Dysnatremia is two types based on sodium concentration in our body
Hyponatremia condition when our body has below the level of sodium ions in the blood. Decrease of sodium level in blood and effective blood osmolality causes movement of water into brain cells and results in cellular swelling and increases intracranial pressure. In most time hyponatremia occurrence when the body tries to store the extracellular fluid volume at the expense of circulating sodium.
- When the sodium levels below 125-130 mmol/L in blood, the body shows nausea and malaise signs.
- When the sodium levels below 115-120 mmol/L in blood, occurs headache, lethargy, restlessness, and disorientation in the body. In the severe condition of hyponatremia coma, respiratory arrest, seizure, permanent brain damage, brain stem herniation, and death also occur.
The gain of functions mutations of the X-linked receptor gene that mediates the renal response to vasopressin, resulting in persistent activation of the receptor. This disease name is the hereditary nephrogenic syndrome of inappropriate anti-diuresis.
In this disease, drugs use Desmopressin, a synthetic analog of the natural antidiuretic hormone. This drug is generally regarded as a safe drug and no side effects during treatment.

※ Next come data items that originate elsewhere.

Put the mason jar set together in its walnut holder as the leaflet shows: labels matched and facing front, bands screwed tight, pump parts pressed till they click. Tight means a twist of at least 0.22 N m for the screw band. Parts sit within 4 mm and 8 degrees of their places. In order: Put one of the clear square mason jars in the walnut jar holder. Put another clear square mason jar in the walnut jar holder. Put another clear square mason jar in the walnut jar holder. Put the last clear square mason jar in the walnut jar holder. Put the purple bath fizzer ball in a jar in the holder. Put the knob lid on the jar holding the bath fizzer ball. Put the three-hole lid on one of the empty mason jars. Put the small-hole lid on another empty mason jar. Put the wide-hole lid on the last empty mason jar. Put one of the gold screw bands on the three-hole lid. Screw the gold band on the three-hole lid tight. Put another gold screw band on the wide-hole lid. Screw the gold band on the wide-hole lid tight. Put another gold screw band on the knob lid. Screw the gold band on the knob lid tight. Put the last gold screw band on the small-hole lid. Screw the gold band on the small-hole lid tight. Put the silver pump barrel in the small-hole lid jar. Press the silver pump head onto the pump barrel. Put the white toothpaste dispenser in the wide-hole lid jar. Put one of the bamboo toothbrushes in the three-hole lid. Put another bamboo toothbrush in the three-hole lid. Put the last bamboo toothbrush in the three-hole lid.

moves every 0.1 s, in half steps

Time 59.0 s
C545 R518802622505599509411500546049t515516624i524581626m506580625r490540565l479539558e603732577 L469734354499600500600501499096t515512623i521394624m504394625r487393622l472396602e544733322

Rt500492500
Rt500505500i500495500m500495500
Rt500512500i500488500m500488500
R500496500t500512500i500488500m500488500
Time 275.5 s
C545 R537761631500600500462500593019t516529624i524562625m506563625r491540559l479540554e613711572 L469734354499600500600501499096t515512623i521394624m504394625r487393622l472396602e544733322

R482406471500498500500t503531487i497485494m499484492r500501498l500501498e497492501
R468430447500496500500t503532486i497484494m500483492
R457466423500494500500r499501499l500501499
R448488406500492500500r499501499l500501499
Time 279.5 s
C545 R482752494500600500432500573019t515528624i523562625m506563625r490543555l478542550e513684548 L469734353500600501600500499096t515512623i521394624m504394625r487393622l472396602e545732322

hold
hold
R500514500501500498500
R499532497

Some peoples may be also used non-steroidal anti-inflammatory drugs, which improve the excretion of free water.
Thiazides (a drug increase urine flow), this drug blocks the rennin –angiotensin-aldosterone system either converting enzyme inhibitors or sartans.
Hypernatremia condition when our body has a higher level of sodium ions in the blood. When sodium concentration levels higher then 160mmol/L occurs severe symptoms in the body. The early sign of hypernatremia such as muscle weakness, restlessness, nausea anorexia, and vomiting. And severe symptoms of hypernatremia mental status, lethargy, irritability, stupor, and coma. Hypernatremia may induce brain shrinkage, cerebral bleeding, and subarachnoid hemorrhage.